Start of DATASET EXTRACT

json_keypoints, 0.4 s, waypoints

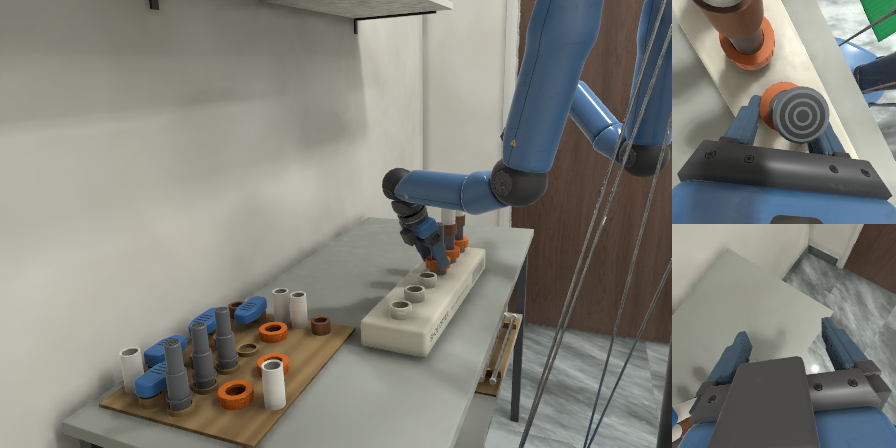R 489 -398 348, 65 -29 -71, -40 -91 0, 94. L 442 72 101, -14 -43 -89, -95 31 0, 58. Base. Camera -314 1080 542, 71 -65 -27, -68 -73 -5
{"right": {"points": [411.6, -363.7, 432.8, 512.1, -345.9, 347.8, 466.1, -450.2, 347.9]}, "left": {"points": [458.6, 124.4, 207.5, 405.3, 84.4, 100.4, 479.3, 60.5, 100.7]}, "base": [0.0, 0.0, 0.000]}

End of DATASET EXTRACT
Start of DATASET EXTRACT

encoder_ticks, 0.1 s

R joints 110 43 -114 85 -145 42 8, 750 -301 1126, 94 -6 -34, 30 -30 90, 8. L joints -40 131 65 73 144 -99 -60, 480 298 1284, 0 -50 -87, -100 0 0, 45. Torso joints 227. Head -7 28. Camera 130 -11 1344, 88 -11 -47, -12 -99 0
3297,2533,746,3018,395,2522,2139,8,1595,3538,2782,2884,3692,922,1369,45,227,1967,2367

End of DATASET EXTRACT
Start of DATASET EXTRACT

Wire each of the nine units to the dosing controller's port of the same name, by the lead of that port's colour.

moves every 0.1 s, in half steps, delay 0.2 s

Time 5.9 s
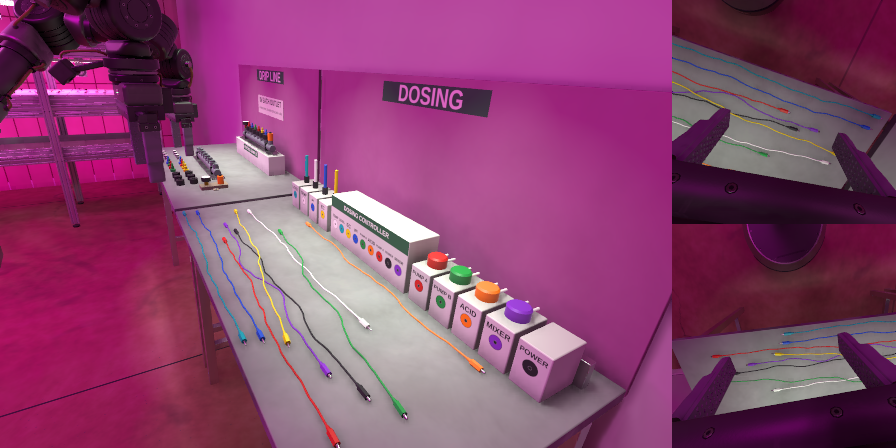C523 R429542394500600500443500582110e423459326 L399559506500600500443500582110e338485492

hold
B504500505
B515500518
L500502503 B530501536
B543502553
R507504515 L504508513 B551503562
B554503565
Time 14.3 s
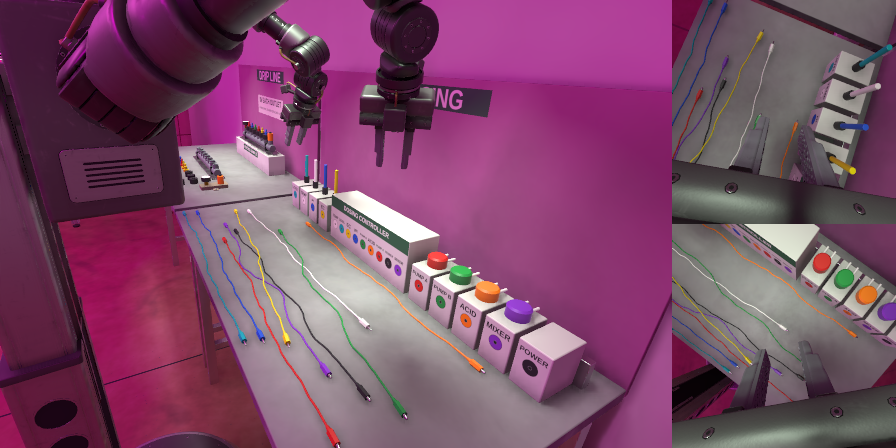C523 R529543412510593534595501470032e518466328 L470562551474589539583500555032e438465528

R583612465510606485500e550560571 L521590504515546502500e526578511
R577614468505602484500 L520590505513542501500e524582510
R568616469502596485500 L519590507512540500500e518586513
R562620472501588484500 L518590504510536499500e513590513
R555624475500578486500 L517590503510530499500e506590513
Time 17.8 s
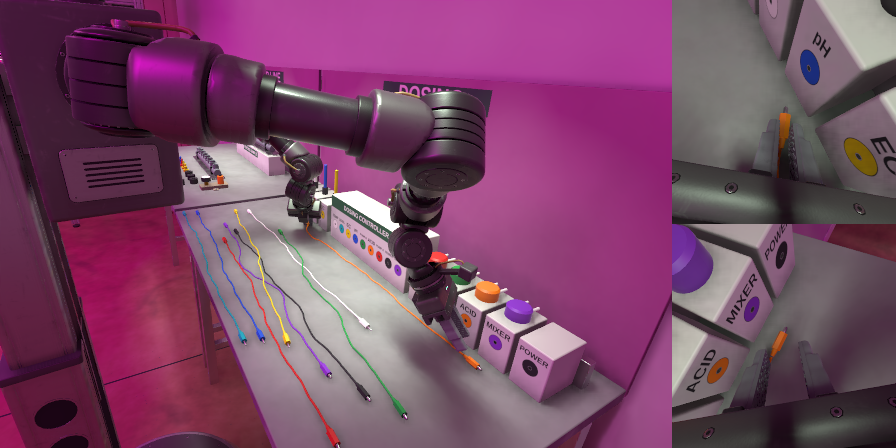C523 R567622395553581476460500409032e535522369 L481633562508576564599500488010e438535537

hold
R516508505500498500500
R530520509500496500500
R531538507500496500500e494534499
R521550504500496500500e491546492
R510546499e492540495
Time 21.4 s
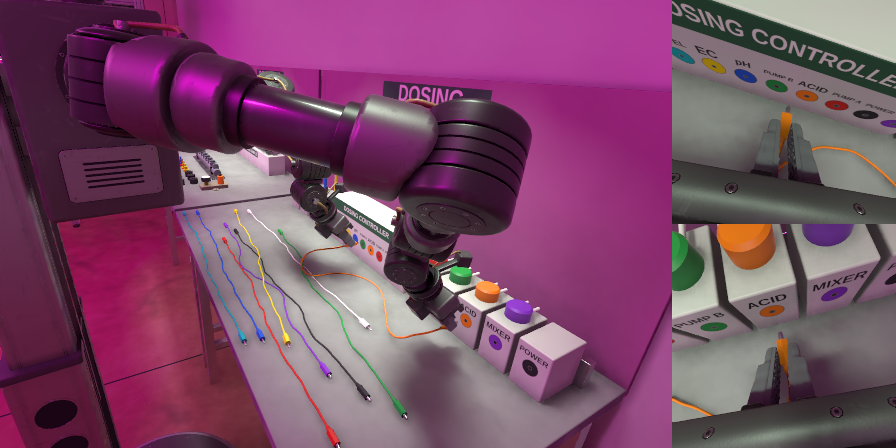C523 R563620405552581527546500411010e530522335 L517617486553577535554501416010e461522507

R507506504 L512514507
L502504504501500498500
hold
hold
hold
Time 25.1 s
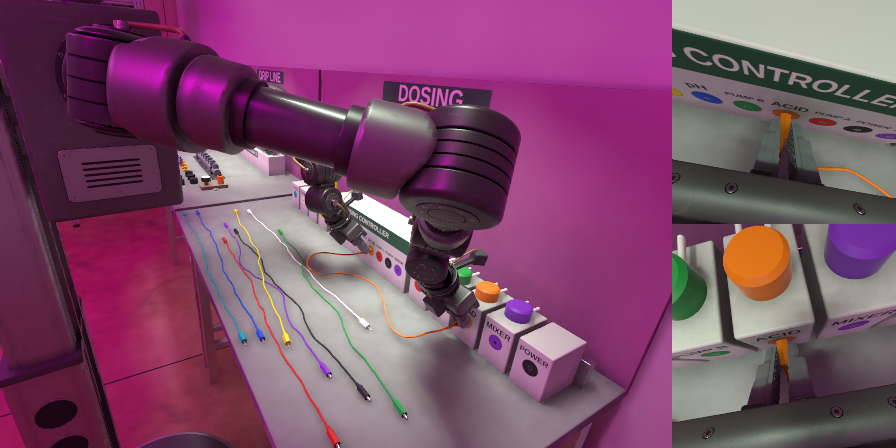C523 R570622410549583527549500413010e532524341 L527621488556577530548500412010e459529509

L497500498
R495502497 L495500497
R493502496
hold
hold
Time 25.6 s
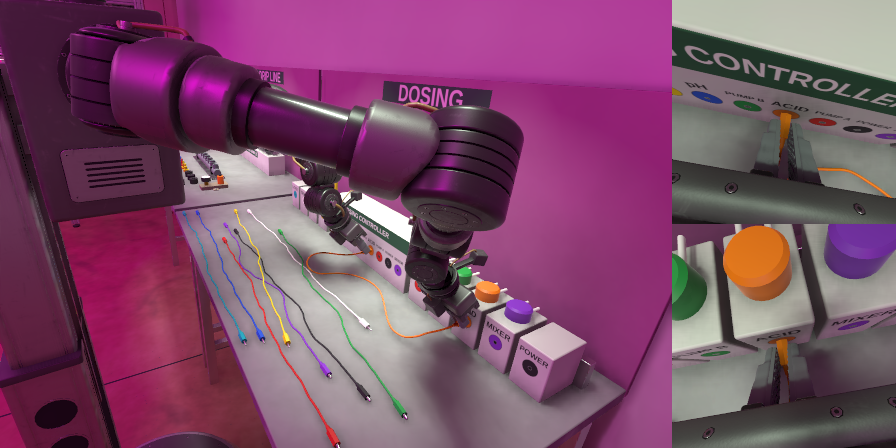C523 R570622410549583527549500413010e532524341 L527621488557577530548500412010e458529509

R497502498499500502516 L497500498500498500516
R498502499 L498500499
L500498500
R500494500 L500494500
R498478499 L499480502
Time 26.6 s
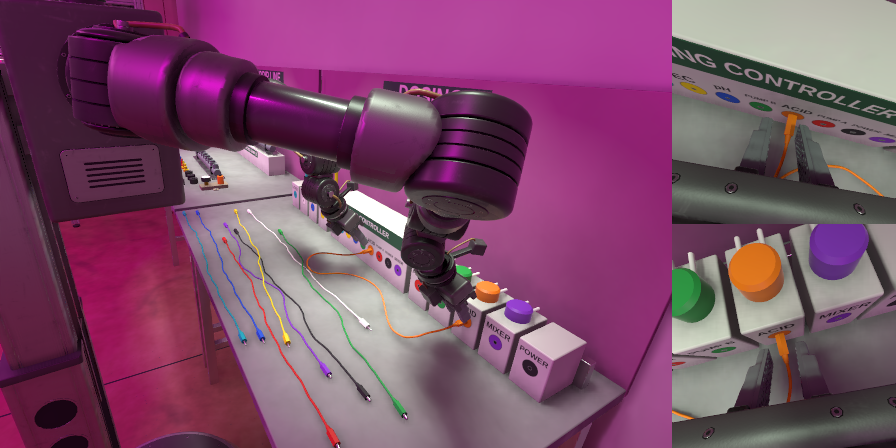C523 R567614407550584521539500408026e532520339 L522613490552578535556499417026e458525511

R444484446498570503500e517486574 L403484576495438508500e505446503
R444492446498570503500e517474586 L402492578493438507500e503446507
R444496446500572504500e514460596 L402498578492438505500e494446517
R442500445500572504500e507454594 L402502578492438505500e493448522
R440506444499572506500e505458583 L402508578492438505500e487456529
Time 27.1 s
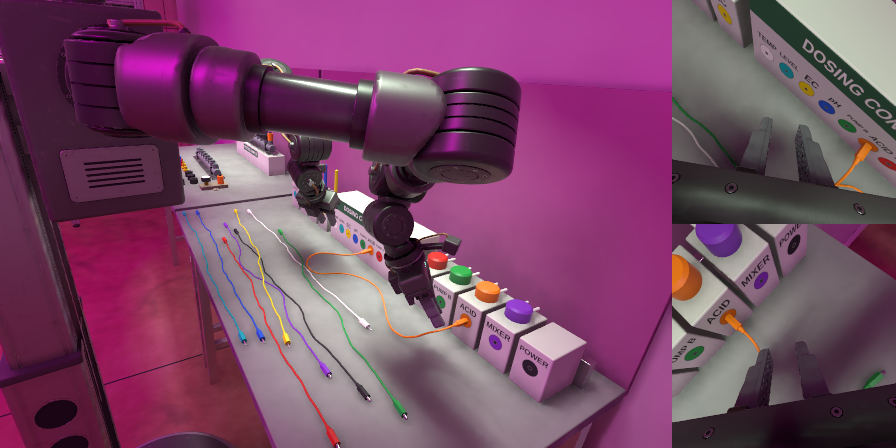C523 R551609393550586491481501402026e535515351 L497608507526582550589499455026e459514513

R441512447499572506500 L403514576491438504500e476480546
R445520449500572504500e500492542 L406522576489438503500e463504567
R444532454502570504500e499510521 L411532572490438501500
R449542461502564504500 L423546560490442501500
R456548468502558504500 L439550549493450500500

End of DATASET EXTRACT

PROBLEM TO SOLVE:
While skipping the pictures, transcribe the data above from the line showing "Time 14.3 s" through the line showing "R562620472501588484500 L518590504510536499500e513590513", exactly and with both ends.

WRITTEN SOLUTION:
Time 14.3 s
C523 R529543412510593534595501470032e518466328 L470562551474589539583500555032e438465528

R583612465510606485500e550560571 L521590504515546502500e526578511
R577614468505602484500 L520590505513542501500e524582510
R568616469502596485500 L519590507512540500500e518586513
R562620472501588484500 L518590504510536499500e513590513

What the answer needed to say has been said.